Het leven van Jozef 17/28
15 En die mannen namen datzelve geschenk en namen dubbel geld in hun hand, en Benjamin; en zij maakten zich op en togen af naar Egypte en zij stonden voor Jozefs aangezicht.
16 Als Jozef Benjamin met hen zag, zo zeide hij tot dengene die over zijn huis was: Breng deze mannen naar het huis toe, en slacht slachtvee en maak het gereed; want deze mannen zullen dezen middag met mij eten.
17 De man nu deed gelijk Jozef gezegd had; en de man bracht deze mannen ten huize van Jozef.
18 Toen vreesden deze mannen, omdat zij ten huize van Jozef gebracht werden, en zeiden: Ter oorzake van het geld dat in het begin in onze zakken wedergekeerd is, worden wij ingebracht, opdat hij ons overrompele en ons overvalle, en ons tot slaven neme met onze ezels.
19 Daarom naderden zij tot dien man die over Jozefs huis was, en zij spraken tot hem aan de deur van het huis.
20 En zij zeiden: Och, mijn heer, wij waren in het begin gewisselijk afgekomen om spijze te kopen.
21 Het is nu geschied als wij in de herberg gekomen waren en wij onze zakken opendeden, zie, zo was ieders mans geld in den mond van zijn zak, ons geld in zijn gewicht; en wij hebben hetzelve wedergebracht in onze hand.
22 Wij hebben ook ander geld in onze hand afgebracht om spijze te kopen; wij weten niet wie ons geld in onze zakken gelegd heeft.
23 En hij zeide: Vrede zij ulieden, vreest niet. Uw God en uws vaders God heeft u een schat in uw zakken gegeven; uw geld is tot mij gekomen. En hij bracht Simeon tot hen uit.
24 Daarna bracht de man deze mannen in Jozefs huis, en hij gaf water en zij wiesen hun voeten; hij gaf ook hun ezels voeder.
25 En zij bereidden het geschenk totdat Jozef kwam op den middag; want zij hadden gehoord, dat zij aldaar brood eten zouden.
26 Als nu Jozef te huis gekomen was, zo brachten zij hem het geschenk hetwelk in hun hand was, in het huis; en zij bogen zich voor hem ter aarde.
27 En hij vraagde hun naar hun welstand en zeide: Is het wel met uw vader, den oude, waarvan gij zeidet? Leeft hij nog?
28 En zij zeiden: Het is wel met uw knecht, onzen vader, hij leeft nog; en zij neigden het hoofd en bogen zich neder.

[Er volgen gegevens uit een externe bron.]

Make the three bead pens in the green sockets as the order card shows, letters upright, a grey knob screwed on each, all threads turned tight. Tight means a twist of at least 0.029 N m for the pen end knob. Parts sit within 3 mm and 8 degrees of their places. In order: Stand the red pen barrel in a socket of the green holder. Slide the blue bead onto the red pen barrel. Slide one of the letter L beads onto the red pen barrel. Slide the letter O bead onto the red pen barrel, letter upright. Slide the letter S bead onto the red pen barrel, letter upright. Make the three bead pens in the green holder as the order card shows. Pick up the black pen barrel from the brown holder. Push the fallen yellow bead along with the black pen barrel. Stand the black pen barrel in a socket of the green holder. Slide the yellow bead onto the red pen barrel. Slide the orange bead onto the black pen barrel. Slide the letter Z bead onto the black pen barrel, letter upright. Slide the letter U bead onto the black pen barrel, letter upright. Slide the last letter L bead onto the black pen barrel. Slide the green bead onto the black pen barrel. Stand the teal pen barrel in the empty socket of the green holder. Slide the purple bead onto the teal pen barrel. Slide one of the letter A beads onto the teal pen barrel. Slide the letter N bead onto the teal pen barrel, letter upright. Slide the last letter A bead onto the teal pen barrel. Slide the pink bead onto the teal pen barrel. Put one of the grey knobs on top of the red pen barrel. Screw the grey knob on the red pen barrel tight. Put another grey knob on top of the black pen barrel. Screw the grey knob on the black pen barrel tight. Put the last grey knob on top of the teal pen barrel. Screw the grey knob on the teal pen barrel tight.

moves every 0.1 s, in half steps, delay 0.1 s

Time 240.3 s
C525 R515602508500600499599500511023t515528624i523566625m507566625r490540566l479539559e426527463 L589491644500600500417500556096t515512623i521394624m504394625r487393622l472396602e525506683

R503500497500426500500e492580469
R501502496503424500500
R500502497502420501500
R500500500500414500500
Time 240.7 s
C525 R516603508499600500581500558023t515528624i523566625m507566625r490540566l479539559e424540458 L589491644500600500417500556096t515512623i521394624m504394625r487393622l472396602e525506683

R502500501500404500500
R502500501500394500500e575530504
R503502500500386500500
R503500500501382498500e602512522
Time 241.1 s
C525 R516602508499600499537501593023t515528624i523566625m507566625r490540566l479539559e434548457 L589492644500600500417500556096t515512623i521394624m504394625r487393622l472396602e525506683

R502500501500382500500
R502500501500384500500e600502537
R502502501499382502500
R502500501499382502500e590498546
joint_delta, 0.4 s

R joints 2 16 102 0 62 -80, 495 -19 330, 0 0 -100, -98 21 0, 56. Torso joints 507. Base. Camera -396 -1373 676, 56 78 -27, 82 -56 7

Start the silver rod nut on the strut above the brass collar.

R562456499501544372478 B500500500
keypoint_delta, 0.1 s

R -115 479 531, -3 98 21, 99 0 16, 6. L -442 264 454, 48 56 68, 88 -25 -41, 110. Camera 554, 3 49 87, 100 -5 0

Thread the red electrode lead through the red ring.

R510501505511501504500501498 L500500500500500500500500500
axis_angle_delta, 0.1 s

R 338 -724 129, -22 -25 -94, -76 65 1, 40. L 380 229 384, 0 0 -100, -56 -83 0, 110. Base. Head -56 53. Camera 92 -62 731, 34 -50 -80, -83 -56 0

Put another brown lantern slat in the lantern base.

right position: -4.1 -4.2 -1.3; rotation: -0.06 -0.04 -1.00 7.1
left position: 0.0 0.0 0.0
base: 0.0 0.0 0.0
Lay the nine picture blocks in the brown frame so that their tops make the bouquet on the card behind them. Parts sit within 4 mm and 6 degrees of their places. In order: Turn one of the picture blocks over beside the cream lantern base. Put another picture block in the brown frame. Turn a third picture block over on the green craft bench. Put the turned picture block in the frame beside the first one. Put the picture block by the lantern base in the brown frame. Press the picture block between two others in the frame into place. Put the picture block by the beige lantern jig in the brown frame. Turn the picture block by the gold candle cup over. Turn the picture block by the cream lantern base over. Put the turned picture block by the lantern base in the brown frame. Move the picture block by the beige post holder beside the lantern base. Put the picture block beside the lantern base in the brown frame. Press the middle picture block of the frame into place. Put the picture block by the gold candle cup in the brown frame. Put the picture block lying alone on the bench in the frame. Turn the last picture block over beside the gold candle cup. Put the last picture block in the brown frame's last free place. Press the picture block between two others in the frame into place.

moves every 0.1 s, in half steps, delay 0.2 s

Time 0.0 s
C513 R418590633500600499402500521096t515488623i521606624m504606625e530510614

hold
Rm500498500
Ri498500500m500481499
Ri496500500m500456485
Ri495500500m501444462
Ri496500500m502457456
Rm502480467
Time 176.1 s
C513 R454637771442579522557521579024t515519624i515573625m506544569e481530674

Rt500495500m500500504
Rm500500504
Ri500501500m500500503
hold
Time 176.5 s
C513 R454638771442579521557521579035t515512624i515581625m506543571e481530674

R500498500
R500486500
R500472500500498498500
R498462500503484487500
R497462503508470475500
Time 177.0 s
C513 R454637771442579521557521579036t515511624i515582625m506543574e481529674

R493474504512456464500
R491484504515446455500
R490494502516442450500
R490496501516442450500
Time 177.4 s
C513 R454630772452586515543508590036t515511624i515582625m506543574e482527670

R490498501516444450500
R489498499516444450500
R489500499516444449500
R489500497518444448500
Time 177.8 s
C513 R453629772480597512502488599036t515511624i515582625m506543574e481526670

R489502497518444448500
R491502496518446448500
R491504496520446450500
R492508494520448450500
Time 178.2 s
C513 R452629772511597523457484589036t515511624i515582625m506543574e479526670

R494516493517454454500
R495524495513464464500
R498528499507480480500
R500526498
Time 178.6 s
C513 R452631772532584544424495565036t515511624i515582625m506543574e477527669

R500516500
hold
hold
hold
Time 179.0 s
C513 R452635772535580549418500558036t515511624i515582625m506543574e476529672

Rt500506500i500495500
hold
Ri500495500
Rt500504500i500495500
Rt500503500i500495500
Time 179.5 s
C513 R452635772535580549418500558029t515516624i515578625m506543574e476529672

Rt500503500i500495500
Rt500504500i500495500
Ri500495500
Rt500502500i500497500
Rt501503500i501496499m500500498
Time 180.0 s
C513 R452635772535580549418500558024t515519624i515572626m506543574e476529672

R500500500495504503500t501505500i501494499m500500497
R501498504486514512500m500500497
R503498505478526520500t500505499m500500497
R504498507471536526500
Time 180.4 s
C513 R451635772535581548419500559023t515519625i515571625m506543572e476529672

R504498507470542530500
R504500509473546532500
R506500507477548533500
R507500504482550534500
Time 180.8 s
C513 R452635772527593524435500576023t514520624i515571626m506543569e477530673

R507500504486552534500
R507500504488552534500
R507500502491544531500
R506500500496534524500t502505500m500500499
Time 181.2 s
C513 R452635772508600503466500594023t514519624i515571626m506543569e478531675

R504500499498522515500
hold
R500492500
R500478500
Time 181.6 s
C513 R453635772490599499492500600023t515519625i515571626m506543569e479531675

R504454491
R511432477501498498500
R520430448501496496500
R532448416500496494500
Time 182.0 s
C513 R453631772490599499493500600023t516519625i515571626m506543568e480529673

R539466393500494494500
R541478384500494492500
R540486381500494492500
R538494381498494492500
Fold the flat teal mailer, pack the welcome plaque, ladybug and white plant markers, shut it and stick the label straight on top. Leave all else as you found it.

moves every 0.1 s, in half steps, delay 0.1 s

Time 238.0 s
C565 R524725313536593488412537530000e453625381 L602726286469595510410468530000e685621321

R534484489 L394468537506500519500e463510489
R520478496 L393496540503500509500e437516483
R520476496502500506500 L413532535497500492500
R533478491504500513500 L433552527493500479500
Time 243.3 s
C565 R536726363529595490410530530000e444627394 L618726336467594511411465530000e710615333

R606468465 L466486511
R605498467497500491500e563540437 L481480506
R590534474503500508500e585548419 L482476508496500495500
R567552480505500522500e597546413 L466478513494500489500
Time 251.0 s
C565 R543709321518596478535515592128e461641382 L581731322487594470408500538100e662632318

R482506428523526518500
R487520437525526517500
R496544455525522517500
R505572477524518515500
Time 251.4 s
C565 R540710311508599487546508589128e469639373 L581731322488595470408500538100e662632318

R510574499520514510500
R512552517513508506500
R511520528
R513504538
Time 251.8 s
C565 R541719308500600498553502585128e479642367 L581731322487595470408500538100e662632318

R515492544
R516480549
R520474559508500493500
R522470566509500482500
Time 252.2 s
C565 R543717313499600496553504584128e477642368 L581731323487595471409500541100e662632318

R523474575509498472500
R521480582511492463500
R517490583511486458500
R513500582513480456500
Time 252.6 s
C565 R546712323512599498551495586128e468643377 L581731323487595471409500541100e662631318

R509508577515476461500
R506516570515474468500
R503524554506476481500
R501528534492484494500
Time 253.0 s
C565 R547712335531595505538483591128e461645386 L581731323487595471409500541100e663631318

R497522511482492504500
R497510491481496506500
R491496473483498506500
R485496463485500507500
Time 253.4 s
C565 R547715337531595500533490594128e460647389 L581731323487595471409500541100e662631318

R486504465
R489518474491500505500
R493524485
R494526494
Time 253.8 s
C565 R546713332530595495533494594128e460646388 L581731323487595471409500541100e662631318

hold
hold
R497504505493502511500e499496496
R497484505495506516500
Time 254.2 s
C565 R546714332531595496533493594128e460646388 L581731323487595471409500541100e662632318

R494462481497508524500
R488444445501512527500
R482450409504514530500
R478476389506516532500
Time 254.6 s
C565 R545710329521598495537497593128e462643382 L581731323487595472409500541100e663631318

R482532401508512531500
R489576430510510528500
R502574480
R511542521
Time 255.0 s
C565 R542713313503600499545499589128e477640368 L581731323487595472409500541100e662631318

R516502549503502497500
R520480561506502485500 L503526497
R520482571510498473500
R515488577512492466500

29 En hij hief zijn ogen op en zag Benjamin, zijn broeder, den zoon zijner moeder, en zeide: Is dit uw kleinste broeder, waarvan gij tot mij zeidet? Daarna zeide hij: Mijn zoon, God zij u genadig.
30 En Jozef haastte zich; want zijn ingewand ontstak jegens zijn broeder en hij zocht te wenen; en hij ging in een kamer en weende aldaar.
31 Daarna wies hij zijn aangezicht en kwam uit; en hij bedwong zichzelven en zeide: Zet brood op.
32 En zij richtten voor hem aan in het bijzonder en voor hen in het bijzonder, en voor de Egyptenaars die met hem aten, in het bijzonder; want de Egyptenaars mogen geen brood eten met de Hebreeën, dewijl zulks den Egyptenaars een gruwel is.
33 En zij zaten voor zijn aangezicht, de eerstgeborene naar zijn eerstgeboorte en de jongere naar zijn jonkheid; dies verwonderden zich de mannen onder elkander.
34 En hij langde hun van de gerechten die vóór hem waren; maar Benjamins gerecht was vijfmaal groter dan de gerechten van hen allen. En zij dronken en zij werden dronken met hem.